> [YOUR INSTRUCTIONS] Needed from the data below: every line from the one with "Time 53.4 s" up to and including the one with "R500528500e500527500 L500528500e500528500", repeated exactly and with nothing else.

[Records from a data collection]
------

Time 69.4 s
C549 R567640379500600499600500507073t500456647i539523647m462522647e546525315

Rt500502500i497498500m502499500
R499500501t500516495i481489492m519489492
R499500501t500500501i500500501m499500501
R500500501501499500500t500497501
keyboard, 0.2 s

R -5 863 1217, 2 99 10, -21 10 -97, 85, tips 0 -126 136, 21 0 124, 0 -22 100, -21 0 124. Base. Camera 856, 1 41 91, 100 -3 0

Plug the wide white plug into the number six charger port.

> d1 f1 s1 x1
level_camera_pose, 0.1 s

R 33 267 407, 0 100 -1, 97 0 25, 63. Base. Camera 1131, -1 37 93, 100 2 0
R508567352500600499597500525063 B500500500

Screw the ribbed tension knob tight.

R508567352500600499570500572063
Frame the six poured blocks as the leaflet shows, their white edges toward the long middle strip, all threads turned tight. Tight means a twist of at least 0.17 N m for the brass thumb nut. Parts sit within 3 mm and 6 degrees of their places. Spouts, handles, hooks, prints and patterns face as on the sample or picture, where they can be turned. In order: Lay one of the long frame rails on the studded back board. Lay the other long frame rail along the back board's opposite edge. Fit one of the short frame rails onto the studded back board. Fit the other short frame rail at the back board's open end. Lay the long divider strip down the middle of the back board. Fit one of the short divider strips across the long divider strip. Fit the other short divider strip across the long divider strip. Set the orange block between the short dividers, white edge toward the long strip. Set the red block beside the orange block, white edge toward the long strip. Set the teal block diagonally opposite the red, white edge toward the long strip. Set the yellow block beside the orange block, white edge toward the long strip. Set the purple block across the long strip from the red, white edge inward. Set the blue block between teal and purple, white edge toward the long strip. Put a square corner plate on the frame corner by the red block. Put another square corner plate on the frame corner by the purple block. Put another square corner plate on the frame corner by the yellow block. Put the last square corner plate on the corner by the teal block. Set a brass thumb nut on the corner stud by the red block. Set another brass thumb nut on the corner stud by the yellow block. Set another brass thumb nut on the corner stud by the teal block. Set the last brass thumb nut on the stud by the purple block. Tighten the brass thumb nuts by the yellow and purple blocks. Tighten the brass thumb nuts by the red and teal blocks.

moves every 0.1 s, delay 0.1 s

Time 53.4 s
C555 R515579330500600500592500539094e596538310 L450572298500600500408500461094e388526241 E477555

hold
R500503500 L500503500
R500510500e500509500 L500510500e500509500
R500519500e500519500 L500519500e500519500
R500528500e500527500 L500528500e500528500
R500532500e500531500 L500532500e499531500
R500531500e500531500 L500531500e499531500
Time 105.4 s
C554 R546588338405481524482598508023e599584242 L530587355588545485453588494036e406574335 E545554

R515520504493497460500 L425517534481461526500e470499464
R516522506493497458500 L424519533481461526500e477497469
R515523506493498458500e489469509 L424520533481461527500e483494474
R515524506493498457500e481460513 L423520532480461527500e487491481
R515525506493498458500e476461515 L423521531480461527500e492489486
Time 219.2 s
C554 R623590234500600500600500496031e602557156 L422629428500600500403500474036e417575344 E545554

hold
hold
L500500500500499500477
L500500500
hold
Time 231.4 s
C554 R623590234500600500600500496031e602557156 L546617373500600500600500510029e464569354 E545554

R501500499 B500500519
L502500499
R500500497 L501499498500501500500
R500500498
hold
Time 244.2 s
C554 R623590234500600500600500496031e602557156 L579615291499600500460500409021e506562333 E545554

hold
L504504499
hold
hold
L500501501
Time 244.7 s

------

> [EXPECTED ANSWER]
Time 53.4 s
C555 R515579330500600500592500539094e596538310 L450572298500600500408500461094e388526241 E477555

hold
R500503500 L500503500
R500510500e500509500 L500510500e500509500
R500519500e500519500 L500519500e500519500
R500528500e500527500 L500528500e500528500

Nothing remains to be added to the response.